Voici la porte ouverte de la taverne. Des hommes sont là, qui ont oublié toute contrainte. Hommes durcis par les vents et par les luttes, matelots qui ont fait le tour de leur vie. Quelles tendresses, quels sourires apaiseront les blessures de leur épiderme et de leur cœur ?

Les filles n’ont que leurs visages las, leurs lèvres peintes… S’ils peuvent s’en satisfaire, lui ne les regarde pas. Il y a l’alcool qui rend à la fois plus lointaine et plus proche celle qu’il aimait…

Il boit. Et il rêve.

… Elle est là, près de lui. Cheveux blonds, lèvres charnues… Son corps est si mince qu’il semble se ployer au moindre geste…

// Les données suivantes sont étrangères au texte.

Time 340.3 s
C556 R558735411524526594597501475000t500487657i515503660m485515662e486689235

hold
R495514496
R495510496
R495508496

L’apparition délicieuse, délectable, fait courir son sang plus vite et briller son regard.

Il boit encore.

Face à face avec son rêve, il ignore ce qui se passe autour de lui.

Mais soudain le vacarme alentour devient si violent qu’il sort de ses songes.

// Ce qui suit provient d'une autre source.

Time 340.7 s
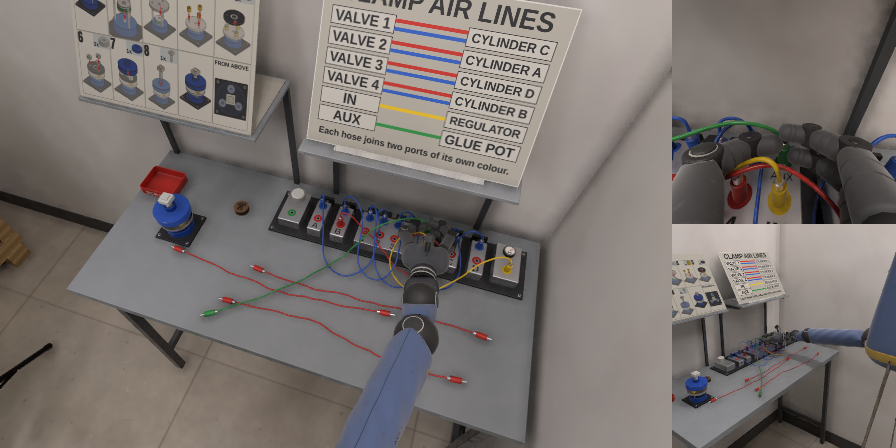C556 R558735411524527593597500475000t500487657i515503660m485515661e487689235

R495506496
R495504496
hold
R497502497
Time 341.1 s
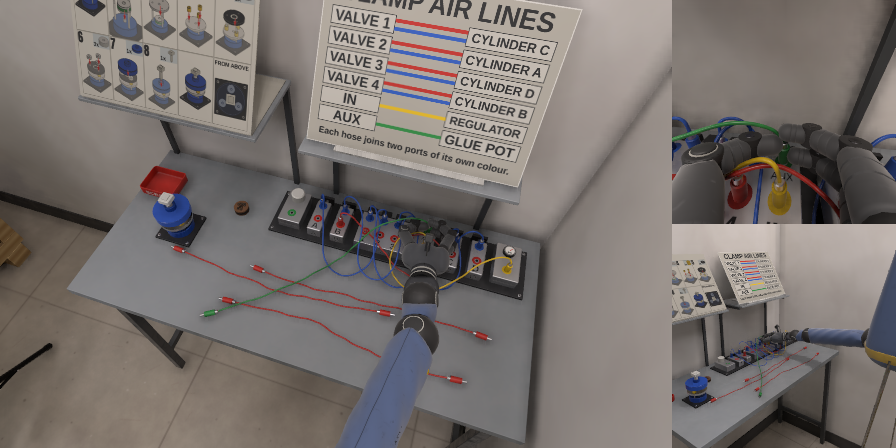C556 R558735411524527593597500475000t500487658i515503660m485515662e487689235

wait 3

Un rire de brute éclate. Une voix mâle questionne :

— Ohé, la nouvelle, ne te défends pas ainsi… Un baiser ce n’est pas grand’chose…

L’homme écarquille les yeux.

Une toute jeune fille, rose, les yeux pleins de frayeur, se défend de l’étreinte d’un homme ivre.

Le client tente vainement d’enlacer la servante. Il est pourtant le plus fort… Alors elle laisse tomber ses beaux bras et des larmes emplissent ses yeux clairs.

L’homme s’est levé.

Elle est jolie… Si jolie… Semblable à l’autre, celle de ses vingt ans. Cheveux cendrés, lèvres à l’arc sanglant, corps tendre.

Elle a gémi.

Le chien, sous la table, retrousse ses babines sur ses crocs. Il gronde. L’homme s’approche.